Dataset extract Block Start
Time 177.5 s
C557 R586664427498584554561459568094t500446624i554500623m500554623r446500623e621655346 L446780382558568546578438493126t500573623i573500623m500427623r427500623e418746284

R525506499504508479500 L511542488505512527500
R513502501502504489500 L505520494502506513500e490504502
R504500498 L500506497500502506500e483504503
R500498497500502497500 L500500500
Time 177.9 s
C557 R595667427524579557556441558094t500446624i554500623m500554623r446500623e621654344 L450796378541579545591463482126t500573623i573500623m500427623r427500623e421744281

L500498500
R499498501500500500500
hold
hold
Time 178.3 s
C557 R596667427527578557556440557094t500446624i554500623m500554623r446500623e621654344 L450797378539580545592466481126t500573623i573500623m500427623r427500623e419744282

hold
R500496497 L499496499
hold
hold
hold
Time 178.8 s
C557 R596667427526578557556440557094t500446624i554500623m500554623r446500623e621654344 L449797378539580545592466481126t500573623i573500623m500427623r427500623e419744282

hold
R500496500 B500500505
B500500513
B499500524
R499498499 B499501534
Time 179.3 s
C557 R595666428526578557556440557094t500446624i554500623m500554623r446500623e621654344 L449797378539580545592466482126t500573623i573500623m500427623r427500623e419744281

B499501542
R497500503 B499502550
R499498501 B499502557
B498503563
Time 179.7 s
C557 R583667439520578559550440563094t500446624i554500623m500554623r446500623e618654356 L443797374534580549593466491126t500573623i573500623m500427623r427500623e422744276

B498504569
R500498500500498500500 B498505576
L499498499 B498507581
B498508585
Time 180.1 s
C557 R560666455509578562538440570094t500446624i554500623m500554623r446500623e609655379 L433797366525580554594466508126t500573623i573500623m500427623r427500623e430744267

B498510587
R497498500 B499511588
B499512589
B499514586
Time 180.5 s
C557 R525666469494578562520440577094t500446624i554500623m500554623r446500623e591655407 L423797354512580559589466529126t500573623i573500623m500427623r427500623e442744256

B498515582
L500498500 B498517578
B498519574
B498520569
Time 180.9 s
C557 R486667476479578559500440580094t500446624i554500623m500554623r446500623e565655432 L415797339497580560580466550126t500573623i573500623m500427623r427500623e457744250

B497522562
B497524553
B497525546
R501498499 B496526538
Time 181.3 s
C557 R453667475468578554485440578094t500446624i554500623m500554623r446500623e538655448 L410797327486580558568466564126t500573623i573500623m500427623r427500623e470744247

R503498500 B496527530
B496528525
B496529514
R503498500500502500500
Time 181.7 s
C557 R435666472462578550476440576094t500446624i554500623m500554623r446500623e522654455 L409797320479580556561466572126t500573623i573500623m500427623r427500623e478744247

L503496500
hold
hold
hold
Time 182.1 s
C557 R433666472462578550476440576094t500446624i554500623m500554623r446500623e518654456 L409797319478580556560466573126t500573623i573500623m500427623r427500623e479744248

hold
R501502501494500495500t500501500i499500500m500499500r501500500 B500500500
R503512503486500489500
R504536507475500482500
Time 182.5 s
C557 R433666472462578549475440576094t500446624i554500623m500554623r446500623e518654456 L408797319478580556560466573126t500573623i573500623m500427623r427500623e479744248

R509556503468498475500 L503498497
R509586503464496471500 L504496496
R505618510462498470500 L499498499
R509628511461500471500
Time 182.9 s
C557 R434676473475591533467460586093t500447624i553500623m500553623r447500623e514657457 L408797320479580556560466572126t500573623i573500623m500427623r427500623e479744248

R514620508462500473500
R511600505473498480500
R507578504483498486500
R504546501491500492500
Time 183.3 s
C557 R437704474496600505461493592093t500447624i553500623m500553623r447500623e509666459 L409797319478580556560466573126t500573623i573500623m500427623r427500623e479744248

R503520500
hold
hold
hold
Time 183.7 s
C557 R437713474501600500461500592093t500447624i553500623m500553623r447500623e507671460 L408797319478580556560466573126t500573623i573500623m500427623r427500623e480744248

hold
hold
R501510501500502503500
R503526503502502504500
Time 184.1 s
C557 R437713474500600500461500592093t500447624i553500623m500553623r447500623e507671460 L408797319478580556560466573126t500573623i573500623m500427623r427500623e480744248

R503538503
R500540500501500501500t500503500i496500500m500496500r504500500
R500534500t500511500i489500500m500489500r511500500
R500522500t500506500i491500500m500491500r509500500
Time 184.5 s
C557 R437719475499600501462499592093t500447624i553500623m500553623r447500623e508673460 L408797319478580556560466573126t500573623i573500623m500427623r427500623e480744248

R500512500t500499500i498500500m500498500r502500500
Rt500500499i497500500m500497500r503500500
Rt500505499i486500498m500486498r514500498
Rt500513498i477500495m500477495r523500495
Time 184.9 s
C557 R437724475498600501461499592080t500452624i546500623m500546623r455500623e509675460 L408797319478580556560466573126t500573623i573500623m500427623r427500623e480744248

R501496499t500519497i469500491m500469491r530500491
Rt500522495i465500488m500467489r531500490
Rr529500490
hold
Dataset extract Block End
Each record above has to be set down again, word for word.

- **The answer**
Time 177.5 s
C557 R586664427498584554561459568094t500446624i554500623m500554623r446500623e621655346 L446780382558568546578438493126t500573623i573500623m500427623r427500623e418746284

R525506499504508479500 L511542488505512527500
R513502501502504489500 L505520494502506513500e490504502
R504500498 L500506497500502506500e483504503
R500498497500502497500 L500500500
Time 177.9 s
C557 R595667427524579557556441558094t500446624i554500623m500554623r446500623e621654344 L450796378541579545591463482126t500573623i573500623m500427623r427500623e421744281

L500498500
R499498501500500500500
hold
hold
Time 178.3 s
C557 R596667427527578557556440557094t500446624i554500623m500554623r446500623e621654344 L450797378539580545592466481126t500573623i573500623m500427623r427500623e419744282

hold
R500496497 L499496499
hold
hold
hold
Time 178.8 s
C557 R596667427526578557556440557094t500446624i554500623m500554623r446500623e621654344 L449797378539580545592466481126t500573623i573500623m500427623r427500623e419744282

hold
R500496500 B500500505
B500500513
B499500524
R499498499 B499501534
Time 179.3 s
C557 R595666428526578557556440557094t500446624i554500623m500554623r446500623e621654344 L449797378539580545592466482126t500573623i573500623m500427623r427500623e419744281

B499501542
R497500503 B499502550
R499498501 B499502557
B498503563
Time 179.7 s
C557 R583667439520578559550440563094t500446624i554500623m500554623r446500623e618654356 L443797374534580549593466491126t500573623i573500623m500427623r427500623e422744276

B498504569
R500498500500498500500 B498505576
L499498499 B498507581
B498508585
Time 180.1 s
C557 R560666455509578562538440570094t500446624i554500623m500554623r446500623e609655379 L433797366525580554594466508126t500573623i573500623m500427623r427500623e430744267

B498510587
R497498500 B499511588
B499512589
B499514586
Time 180.5 s
C557 R525666469494578562520440577094t500446624i554500623m500554623r446500623e591655407 L423797354512580559589466529126t500573623i573500623m500427623r427500623e442744256

B498515582
L500498500 B498517578
B498519574
B498520569
Time 180.9 s
C557 R486667476479578559500440580094t500446624i554500623m500554623r446500623e565655432 L415797339497580560580466550126t500573623i573500623m500427623r427500623e457744250

B497522562
B497524553
B497525546
R501498499 B496526538
Time 181.3 s
C557 R453667475468578554485440578094t500446624i554500623m500554623r446500623e538655448 L410797327486580558568466564126t500573623i573500623m500427623r427500623e470744247

R503498500 B496527530
B496528525
B496529514
R503498500500502500500
Time 181.7 s
C557 R435666472462578550476440576094t500446624i554500623m500554623r446500623e522654455 L409797320479580556561466572126t500573623i573500623m500427623r427500623e478744247

L503496500
hold
hold
hold
Time 182.1 s
C557 R433666472462578550476440576094t500446624i554500623m500554623r446500623e518654456 L409797319478580556560466573126t500573623i573500623m500427623r427500623e479744248

hold
R501502501494500495500t500501500i499500500m500499500r501500500 B500500500
R503512503486500489500
R504536507475500482500
Time 182.5 s
C557 R433666472462578549475440576094t500446624i554500623m500554623r446500623e518654456 L408797319478580556560466573126t500573623i573500623m500427623r427500623e479744248

R509556503468498475500 L503498497
R509586503464496471500 L504496496
R505618510462498470500 L499498499
R509628511461500471500
Time 182.9 s
C557 R434676473475591533467460586093t500447624i553500623m500553623r447500623e514657457 L408797320479580556560466572126t500573623i573500623m500427623r427500623e479744248

R514620508462500473500
R511600505473498480500
R507578504483498486500
R504546501491500492500
Time 183.3 s
C557 R437704474496600505461493592093t500447624i553500623m500553623r447500623e509666459 L409797319478580556560466573126t500573623i573500623m500427623r427500623e479744248

R503520500
hold
hold
hold
Time 183.7 s
C557 R437713474501600500461500592093t500447624i553500623m500553623r447500623e507671460 L408797319478580556560466573126t500573623i573500623m500427623r427500623e480744248

hold
hold
R501510501500502503500
R503526503502502504500
Time 184.1 s
C557 R437713474500600500461500592093t500447624i553500623m500553623r447500623e507671460 L408797319478580556560466573126t500573623i573500623m500427623r427500623e480744248

R503538503
R500540500501500501500t500503500i496500500m500496500r504500500
R500534500t500511500i489500500m500489500r511500500
R500522500t500506500i491500500m500491500r509500500
Time 184.5 s
C557 R437719475499600501462499592093t500447624i553500623m500553623r447500623e508673460 L408797319478580556560466573126t500573623i573500623m500427623r427500623e480744248

R500512500t500499500i498500500m500498500r502500500
Rt500500499i497500500m500497500r503500500
Rt500505499i486500498m500486498r514500498
Rt500513498i477500495m500477495r523500495
Time 184.9 s
C557 R437724475498600501461499592080t500452624i546500623m500546623r455500623e509675460 L408797319478580556560466573126t500573623i573500623m500427623r427500623e480744248

R501496499t500519497i469500491m500469491r530500491
Rt500522495i465500488m500467489r531500490
Rr529500490
hold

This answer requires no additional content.